Has Microsoft just PROVED why you should upgrade from XP?


Microsoft just published its January-to-June 2013 Security Intelligence Report (SIR).

(Yes, I was surprised at the timing, too, since we’re already two thirds of the way through the next reporting period. But there you are, and here it is [PDF].)

I will dutifully declare that I have still to finish reading the report in full.

At 160 pages, even if some of them are blank, or contain corporate boilerplate, I just haven’t got through it yet.

But I have read one of Microsoft’s recent blog postings about the report, highlighting the part in which rates of malware infection and encounter are compared across the four flavours of client-side Windows: XP, Vista, 7 and 8.

The results seem to tell a pretty clear visual story about why you should get rid of Windows XP as soon as you can:

→ The numbers on the left and right sides can’t directly be compared because they’ve been scaled differently for readability. The infection rate shows computers cleaned up out of every thousand on which Microsoft’s Malicious Software Removal Tool (MSRT) was used. The encounter rate shows computers on which malware was detected – and almost certainly prevented from infecting – out of every hundred protected by a Microsoft virus blocker.

The obvious conclusion from the above is that your chance of being exposed to malware, and thus potentially infected if you were unprotected, is similar on all versions of Windows.

Windows 8 users, at first glance, appear to enjoy a slight advantage in exposure rate, with 12/100 computers measured to be actively under attack, against 16/100 or more for the other flavours of Windows.

The SIR doesn’t offer an explanation, but we can always speculate:

  • Perhaps more recent versions of Internet Explorer are more likely to prevent you browsing to potentially infectious websites in the first place, thus reducing exposure?
  • Perhaps Windows 8 has stronger internal safeguards against exploits, thus stopping some attacks before they get as far as provoking an anti-virus warning?
  • Perhaps some Windows 8 users made the switch for security reasons, and are therefore less likely to put themselves in harm’s way?

Likewise, Windows 7 seems to be at a very slight disadvantage, with 19% of computers visibly attacked, against 16% with XP and Vista.

That might not be a statistically significant difference (nor might the apparent advantage of Windows 8, of course), or it might be a simple side-effect of that fact that Windows 7 is the most prevalent version of Windows.

The most common platform, you can argue, is more likely to be singled out by malware writers who don’t want to go to the trouble of building a multi-version exploit.

But the statistical significance of the left-hand numbers seems, at least on the surface, to be undeniable.

When users went to the trouble of looking for malware, presumably because they thought they had slipped up and got infected, they were 5.7 times more likely to find some on XP than on Windows 8.

In short, the apparent conclusion is that XP is more than five times as permeable to malware than Windows 8.

Therefore, you can argue, XP’s imminent – and, after 12 years, not exactly unexpected or untimely – Goodbye, Farewell and Amen moment should be applauded, and moving on to a more recent operating system will bring clear and immediate security benefits.

On the other hand, you can keep putting these numbers through the wringer and argue that they don’t prove much of anything at all.

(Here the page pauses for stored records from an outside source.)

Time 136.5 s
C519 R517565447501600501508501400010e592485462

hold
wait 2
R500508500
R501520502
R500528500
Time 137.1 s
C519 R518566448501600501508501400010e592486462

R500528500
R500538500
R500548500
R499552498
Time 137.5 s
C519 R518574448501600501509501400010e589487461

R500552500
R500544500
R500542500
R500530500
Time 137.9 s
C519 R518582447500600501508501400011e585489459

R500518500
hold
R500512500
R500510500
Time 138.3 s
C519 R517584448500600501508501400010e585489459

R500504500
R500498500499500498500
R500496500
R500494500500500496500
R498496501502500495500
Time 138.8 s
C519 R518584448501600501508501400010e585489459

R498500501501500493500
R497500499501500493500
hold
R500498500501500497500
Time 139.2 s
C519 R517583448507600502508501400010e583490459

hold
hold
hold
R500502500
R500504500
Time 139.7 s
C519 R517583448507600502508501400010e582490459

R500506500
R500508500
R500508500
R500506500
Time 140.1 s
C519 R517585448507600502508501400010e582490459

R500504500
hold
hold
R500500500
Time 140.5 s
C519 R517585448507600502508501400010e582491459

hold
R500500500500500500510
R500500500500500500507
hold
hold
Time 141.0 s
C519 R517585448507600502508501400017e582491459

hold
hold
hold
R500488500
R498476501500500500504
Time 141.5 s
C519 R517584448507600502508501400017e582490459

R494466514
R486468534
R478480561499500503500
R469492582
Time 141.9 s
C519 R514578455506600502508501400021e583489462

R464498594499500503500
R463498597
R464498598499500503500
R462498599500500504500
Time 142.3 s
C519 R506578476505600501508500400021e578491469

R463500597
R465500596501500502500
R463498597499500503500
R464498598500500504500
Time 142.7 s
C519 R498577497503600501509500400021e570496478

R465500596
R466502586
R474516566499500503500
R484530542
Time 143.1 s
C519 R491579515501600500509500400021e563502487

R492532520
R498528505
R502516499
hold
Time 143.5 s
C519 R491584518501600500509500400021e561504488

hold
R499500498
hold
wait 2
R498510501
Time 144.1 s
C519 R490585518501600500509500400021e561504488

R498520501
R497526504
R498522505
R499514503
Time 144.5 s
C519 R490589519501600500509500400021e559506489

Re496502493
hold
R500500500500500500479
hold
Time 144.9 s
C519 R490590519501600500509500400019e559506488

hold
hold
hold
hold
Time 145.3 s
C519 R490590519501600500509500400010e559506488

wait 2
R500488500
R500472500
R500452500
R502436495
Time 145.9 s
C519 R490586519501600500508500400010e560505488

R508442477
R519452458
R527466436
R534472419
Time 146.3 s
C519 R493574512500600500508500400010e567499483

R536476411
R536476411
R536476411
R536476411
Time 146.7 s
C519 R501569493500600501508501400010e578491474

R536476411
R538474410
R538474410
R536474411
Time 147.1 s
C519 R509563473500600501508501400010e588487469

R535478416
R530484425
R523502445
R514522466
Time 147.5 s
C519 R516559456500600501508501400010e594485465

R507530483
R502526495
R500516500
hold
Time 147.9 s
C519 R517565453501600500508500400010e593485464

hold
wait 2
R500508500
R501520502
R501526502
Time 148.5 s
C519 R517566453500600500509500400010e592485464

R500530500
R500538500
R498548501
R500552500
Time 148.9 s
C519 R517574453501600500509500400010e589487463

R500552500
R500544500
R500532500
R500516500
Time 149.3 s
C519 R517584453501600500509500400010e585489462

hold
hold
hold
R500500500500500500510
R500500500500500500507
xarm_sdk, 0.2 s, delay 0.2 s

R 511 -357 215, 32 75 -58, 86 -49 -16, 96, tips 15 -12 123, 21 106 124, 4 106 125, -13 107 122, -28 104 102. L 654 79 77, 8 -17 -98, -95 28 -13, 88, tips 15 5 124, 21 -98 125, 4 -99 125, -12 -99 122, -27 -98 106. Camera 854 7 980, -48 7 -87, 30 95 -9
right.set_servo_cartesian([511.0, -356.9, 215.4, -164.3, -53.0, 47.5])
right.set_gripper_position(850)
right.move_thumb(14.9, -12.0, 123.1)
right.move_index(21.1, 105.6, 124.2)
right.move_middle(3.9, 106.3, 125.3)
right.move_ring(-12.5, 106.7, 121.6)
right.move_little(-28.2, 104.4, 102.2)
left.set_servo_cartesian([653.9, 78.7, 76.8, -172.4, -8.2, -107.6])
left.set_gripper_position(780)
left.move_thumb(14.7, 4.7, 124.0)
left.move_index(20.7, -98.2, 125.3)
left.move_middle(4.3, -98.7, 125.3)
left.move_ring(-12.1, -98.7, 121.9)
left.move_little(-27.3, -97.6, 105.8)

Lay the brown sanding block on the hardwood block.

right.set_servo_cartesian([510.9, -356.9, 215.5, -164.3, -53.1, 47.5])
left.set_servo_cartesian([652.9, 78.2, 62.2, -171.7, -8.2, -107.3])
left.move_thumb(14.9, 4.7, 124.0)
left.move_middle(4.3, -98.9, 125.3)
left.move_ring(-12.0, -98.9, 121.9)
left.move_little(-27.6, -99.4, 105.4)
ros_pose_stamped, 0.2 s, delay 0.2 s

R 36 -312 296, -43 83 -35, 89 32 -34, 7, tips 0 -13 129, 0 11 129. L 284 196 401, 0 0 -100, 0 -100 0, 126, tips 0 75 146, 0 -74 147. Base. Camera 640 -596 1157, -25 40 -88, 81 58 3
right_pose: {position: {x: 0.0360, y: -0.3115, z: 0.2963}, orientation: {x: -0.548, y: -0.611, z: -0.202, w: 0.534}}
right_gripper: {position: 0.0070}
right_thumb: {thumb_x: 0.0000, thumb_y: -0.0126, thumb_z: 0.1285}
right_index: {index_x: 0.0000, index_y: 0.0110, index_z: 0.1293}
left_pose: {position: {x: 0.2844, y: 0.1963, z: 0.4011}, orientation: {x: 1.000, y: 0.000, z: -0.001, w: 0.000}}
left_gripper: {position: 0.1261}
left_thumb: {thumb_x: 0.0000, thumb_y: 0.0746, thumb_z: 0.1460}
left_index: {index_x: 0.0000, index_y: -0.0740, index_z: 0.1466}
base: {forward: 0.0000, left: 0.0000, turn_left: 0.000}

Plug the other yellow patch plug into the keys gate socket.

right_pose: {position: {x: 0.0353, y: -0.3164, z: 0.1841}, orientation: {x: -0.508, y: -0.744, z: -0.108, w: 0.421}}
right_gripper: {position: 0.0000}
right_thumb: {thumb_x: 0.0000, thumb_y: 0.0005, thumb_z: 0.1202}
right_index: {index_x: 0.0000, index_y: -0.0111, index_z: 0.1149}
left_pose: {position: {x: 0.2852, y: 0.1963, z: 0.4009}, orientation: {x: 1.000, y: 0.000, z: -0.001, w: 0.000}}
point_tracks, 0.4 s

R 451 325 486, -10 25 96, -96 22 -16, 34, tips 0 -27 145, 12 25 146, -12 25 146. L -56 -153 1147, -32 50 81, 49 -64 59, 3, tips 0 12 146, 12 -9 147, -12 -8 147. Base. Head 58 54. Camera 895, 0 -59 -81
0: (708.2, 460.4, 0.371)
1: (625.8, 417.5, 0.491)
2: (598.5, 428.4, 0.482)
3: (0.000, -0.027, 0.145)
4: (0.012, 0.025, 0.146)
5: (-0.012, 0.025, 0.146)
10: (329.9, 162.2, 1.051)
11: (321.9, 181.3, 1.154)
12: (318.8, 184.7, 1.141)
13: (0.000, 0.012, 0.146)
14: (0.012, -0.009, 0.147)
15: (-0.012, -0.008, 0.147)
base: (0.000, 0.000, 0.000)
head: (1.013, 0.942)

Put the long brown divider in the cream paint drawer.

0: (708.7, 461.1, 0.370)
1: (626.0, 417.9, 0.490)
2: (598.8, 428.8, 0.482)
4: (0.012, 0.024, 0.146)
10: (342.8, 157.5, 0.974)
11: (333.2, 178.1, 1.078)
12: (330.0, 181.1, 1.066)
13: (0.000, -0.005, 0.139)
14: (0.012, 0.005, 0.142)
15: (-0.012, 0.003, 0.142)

For example, the MSRT only deals with a small subset of malware out there – it’s always been something of a stopgap measure for the most commonly-known malware families.

In other words, you might choose to explain the lower apparent infection rates on Windows 8 merely as a sign that the MSRT tends to miss more malware on Windows 8, being biased as a side-effect of history to detecting malware that only works on XP.

You can argue that, because the MSRT quite explicitly isn’t a broad-spectrum anti-virus, the figures on the left don’t denote infection rates at all, but are nothing more than a measure of the effectiveness of MSRT by Windows version.

The truth, I guess, is somewhere between the two.

While XP may not be an ecosytem that is 5.7 times more dangerous than Windows 8, I think it is reasonable to accept that Microsoft’s data supports the claim that you are at much greater risk if you keep on using it.

If you need any more evidence, I suggest you take a look at our recent article series Anatomy of an exploit – inside the CVE-2013-3893 Internet Explorer zero-day.

There, we show the sort of tricks needed to pull off a drive-by exploit against Internet Explorer 9 on Windows 7, which involves working around not only Data Execution Prevention (DEP), but also Address Space Layout Randomisation (ASLR).

Without ASLR, DEP offers only a very mild extra resistance to attack – and XP doesn’t have ASLR.

That alone is probably reason enough to move before next April’s end-of-updates deadline.